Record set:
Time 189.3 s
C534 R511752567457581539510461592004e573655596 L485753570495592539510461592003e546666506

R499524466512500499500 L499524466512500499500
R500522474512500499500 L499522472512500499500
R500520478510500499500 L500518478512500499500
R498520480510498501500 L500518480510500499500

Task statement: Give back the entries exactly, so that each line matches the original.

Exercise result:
Time 189.3 s
C534 R511752567457581539510461592004e573655596 L485753570495592539510461592003e546666506

R499524466512500499500 L499524466512500499500
R500522474512500499500 L499522472512500499500
R500520478510500499500 L500518478512500499500
R498520480510498501500 L500518480510500499500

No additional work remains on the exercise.